Malignant tumors are one of the main causes of human death. According to the 2020 global cancer database (1), colorectal cancer ranked third in incidence and second in mortality among all malignant tumors. In 2021, a study comparing epidemiological characteristics of gastrointestinal cancer in China and the United States found that the incidence rate of upper gastrointestinal tumors (gastric cancer and esophageal cancer) had decreased in China in recent decades, while the incidence rate of colorectal cancer was increasing each year (2).

In stage II colorectal cancer, deficient mismatch repair (dMMR) is associated with a good prognosis (3-6), and these patients can be followed up with observation after operation. In contrast, stage II colon cancer patients with high-risk factors (pathologic stage T4, poor differentiation [grade 3/4, excluding microsatellite instability-high (MSI-H)], vascular invasion, perineural invasion, initial bowel obstruction or perforation of tumor site, positive or unknown margins, insufficient surgical margin, and fewer than 12 excised lymph nodes) have a poorer prognosis and require combination chemotherapy with 2 drugs. In general, T4 stage is predicted and prognostic factors of stage II colon cancer, whereas other high-risk factors are prognostic factors of stage II colon cancer, including poor differentiation, vascular invasion, perineural invasion, initial bowel obstruction or perforation of tumor site, positive or unknown margins, insufficient surgical margin, and fewer than 12 excised lymph nodes (7). The prognosis of dMMR colon cancer patients with high-risk factors is still uncertain. The previous study has found that high-risk factors do not affect disease-free survival (DFS) or overall survival (OS) in patients with stage II dMMR colon cancer (8), and other study has proposed that MMR status is an independent prognostic factor for DFS in patients with stage II colon cancer (9). However, these studies did not compare the prognosis of dMMR patients with high-risk factors and those without high-risk factors. Therefore, the purpose of this study was to explore the prognosis of stage II dMMR colon cancer patients with high-risk factors and confirm whether patients with dMMR colon cancer combined with high-risk factors require further treatment.

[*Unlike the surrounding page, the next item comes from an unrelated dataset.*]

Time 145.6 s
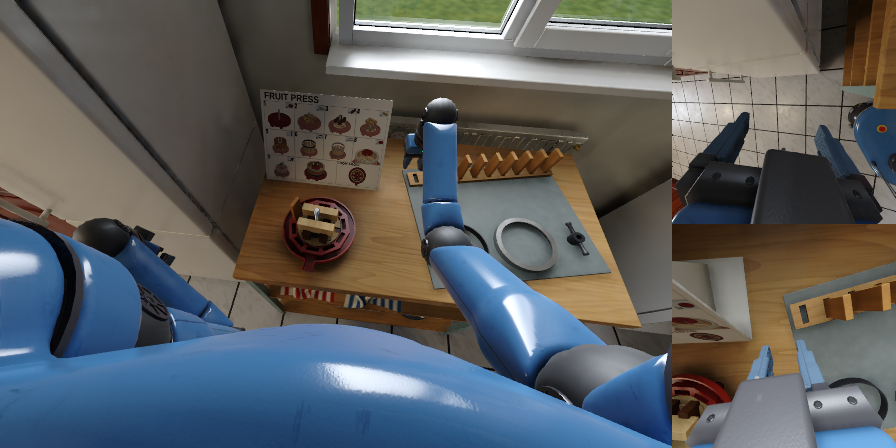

The Kirsten rat sarcoma viral oncogene homolog (KRAS) gene is considered to be an oncogene (10), and its mutation can be an indicator of poor prognosis. Previous studies have found that cancer patients with KRAS mutation have a worse prognosis (11-17), and the recent retrospective study (18) have suggested that patients with KRAS gene mutation have worse DFS and OS in stage II/III colon cancer. Therefore, KRAS inhibitors treating stage II/III KRAS mutation colon cancer are an important treatment strategy. In 2020, Hallin et al. identified MRTX849 as a new KRAS mutation inhibitor (19). This KRAS mutation inhibitor showed obvious tumor inhibition in 26 (65%) KRAS positive cell lines and 17 human xenotransplantation models from various tumor types and demonstrated a good curative effect in patients with KRAS-positive colon adenocarcinoma. However, in the above study, the patients with stage II and III colon cancer were not distinguished for subgroup analysis. Therefore, the impact of KRAS gene mutation on the prognosis of stage II patients still needs to be clarified. In this study, we explored the prognostic impact of KRAS mutation on patients with stage II dMMR colon cancer and indicated that observation is recommended for patients with stage II dMMR colon cancer after surgery, regardless of the presence of KRAS mutation. We present the following article in accordance with the REMARK reporting checklist (available at https://atm.amegroups.com/article/view/10.21037/atm-22-2803/rc).

Methods

Study design and patients

This retrospective cohort study included patients with histologically confirmed stage II colon cancer who received radical surgical resection and mismatch repair (MMR) immunohistochemical detection at The Sixth Affiliated Hospital of Sun Yat-sen University between May 2011 and March 2021. Patients with histologically confirmed stage I or III colon cancer, distant metastases, incomplete surgical resection (R1 or R2 resection), and no MMR or MSI status were excluded. According to the 2021 Chinese Society of Clinical Oncology (CSCO) colorectal cancer diagnosis and treatment guidelines, the high-risk factors of stage II colon cancer are the following: pathologic stage T4, poor differentiation (grade 3/4, excluding MSI-H), vascular invasion, perineural invasion, initial bowel obstruction or perforation of tumor site, positive or unknown margins, insufficient surgical margin, and fewer than 12 excised lymph nodes. Among these factors, initial bowel obstruction or perforation of tumor site, positive or unknown margin, and insufficient surgical margin were not included in this analysis due to incomplete collection of clinical information. The recent study has found that the incidence and mortality rates of patients with early onset colorectal cancer (EOCRC; patients younger than 50 years old) are rising (20). Our study used 50 years of age as the age cutoff in our analysis. In addition, information concerning patient age, gender, human epidermal growth factor receptor 2 (HER2) status, adjuvant chemotherapy, and KRAS gene status were collected. The study was conducted in accordance with the Declaration of Helsinki (as revised in 2013). This retrospective cohort study was approved by the ethics committee of The Sixth Affiliated Hospital of Sun Yat-sen University (No. 2022ZSLYEC-125). Individual consent for this retrospective analysis was waived.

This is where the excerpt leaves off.